Configuration-driven data shaping for Spark in Microsoft Fabric.
weevr lets you declare data transformation intent in YAML and execute it on PySpark. Define what should happen to your data — sources, transforms, joins, validations, write behavior — and let a stable engine handle how it runs. No code generation, no abstraction leaks.
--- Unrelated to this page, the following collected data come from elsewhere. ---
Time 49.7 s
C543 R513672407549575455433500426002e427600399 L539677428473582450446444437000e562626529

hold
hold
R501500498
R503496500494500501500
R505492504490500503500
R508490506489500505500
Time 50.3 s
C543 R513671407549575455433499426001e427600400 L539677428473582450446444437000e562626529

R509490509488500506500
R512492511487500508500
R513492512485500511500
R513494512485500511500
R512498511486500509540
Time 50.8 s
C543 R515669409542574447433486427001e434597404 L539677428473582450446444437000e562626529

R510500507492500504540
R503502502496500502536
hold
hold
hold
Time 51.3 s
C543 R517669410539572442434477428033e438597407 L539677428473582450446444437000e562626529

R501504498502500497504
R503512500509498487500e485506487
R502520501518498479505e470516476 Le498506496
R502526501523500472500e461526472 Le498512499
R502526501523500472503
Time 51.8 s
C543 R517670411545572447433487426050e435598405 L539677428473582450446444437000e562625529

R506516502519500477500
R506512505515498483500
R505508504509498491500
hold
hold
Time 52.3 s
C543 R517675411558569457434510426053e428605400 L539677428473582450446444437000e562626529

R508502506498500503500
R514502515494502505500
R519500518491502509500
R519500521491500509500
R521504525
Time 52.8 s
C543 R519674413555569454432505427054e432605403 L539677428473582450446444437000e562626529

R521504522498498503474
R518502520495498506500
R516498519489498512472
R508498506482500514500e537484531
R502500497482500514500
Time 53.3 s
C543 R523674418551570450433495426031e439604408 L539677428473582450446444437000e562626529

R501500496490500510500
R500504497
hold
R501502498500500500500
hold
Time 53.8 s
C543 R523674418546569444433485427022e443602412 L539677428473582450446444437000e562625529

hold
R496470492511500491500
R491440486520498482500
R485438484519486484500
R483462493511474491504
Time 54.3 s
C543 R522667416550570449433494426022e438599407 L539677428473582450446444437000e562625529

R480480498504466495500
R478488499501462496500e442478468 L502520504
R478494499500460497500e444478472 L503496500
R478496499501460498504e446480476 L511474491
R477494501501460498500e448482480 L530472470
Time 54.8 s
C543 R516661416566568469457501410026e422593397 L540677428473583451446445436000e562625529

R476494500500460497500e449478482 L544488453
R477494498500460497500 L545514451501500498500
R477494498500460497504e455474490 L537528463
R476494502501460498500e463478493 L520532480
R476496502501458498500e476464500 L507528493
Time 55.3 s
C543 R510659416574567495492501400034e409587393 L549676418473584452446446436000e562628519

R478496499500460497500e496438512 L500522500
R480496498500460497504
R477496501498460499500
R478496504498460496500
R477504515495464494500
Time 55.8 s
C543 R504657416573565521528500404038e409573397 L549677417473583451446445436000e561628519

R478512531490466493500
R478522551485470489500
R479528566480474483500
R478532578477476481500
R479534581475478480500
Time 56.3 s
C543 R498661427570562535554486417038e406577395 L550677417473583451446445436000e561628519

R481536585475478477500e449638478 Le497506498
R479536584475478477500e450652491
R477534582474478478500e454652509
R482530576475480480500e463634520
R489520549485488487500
Just Spark DataFrame operations driven by configuration.
pip install weevrDefine a thread — the smallest unit of work — using a .thread file:
# dim_customer.thread
config_version: "1.0"
sources:
raw_customers:
type: delta
path: "${lakehouse_path}/raw/customers"
steps:
- filter:
expr: "is_active = true"
- select:
columns: [customer_id, name, email, region]
target:
path: "${lakehouse_path}/curated/dim_customer"
write:
mode: overwriteRun it from a Fabric Notebook or any PySpark environment:
from weevr import Context
ctx = Context(spark, "my-project.weevr")
result = ctx.run("dim_customer.thread")
print(result.status) # "success"- Declarative transforms — Filter, join, dedup, sort, rename, cast, derive, select, drop, aggregate, window, pivot, and union — all expressed in YAML
- Flexible write modes — Overwrite, append, and merge (upsert) with configurable match, update, and delete behavior
- Validation and data quality — Pre-write rules with severity routing (info, warn, error, fatal) and automatic row quarantine; post-write assertions for row counts, null checks, uniqueness, and custom expressions
- DAG orchestration — Automatic dependency resolution, parallel thread execution within weaves, sequential weave ordering, configurable failure behavior, and auto-cache management
- Configuration inheritance — Define patterns once at loom or weave level, cascade to threads with child-wins semantics
- Variable injection — Environment-agnostic configs with parameter files and runtime overrides
- Incremental processing — Watermark-based incremental loads, CDC merge routing with hard/soft delete support, and Delta Change Data Feed integration
- Observability — OTel-compatible execution spans, structured JSON logging, row count reconciliation, and execution trace trees
- Null-safe defaults — Opinionated join semantics and key handling that prevent common Spark pitfalls
- Python API —
Contextclass withrun()for execution,load()for config inspection, and verification modes for dry-run validation
weevr organizes work through four concepts:
- Thread — The smallest executable unit. Reads from one or more sources, applies transforms, validates, and writes to a single target.
- Weave — A collection of threads forming a dependency DAG. Represents a subject area or processing stage. Independent threads run in parallel.
- Loom — A deployable unit packaging one or more weaves with defined execution order. The primary unit of versioning and release.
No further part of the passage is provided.